Around 300,000 Finnish people pay the annual hunting licence in a given year. The number has remained substantially unchanged for 25 years. Around 200,000 of these go hunting and almost an equal number participate in game management activities. The number has declined in recent years.

Hunting is a male-dominated recreational activity. Women make up only 7 per cent of hunters, but their proportion is increasing. The average age of hunters is around 50 years.

The wood pigeon, mallard and mountain hare comprise the most frequent hunting bag. Around half of those engaging in hunting participate in moose-hunting. Most bag is consumed by the hunters families, relatives and friends.

Luke compiles statistics on and investigates hunting

In addition to producing annual statistics on hunting, Luke investigates changes in the hunting culture and socio-economical interaction related to it.
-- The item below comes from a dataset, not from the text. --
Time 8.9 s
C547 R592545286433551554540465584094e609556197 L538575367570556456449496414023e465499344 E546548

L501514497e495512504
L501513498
Changes to the operational environment and the structure of the hunter community pose a challenge to hunters and the administration alike. As part of the adjustment process, hunters have adopted a number of new tools and practices over recent decades. Among other things, together with new location and communication technology, more dogs have been introduced in moose hunting and collaboration has been intensified in the hunting and preparation of big game.

Most hunters live in population centres, spending an increasing amount of money on items such as travel, services and hunting gear. Increased spending by hunters creates opportunities for businesses focused on hunting, which in turn increases the overall economic impact of hunting in Finland.

Lawmakers, the game administration, civil society actors and researchers studying natural resources need the reliable research and statistical data produced by Luke on the use, management and hunting of game.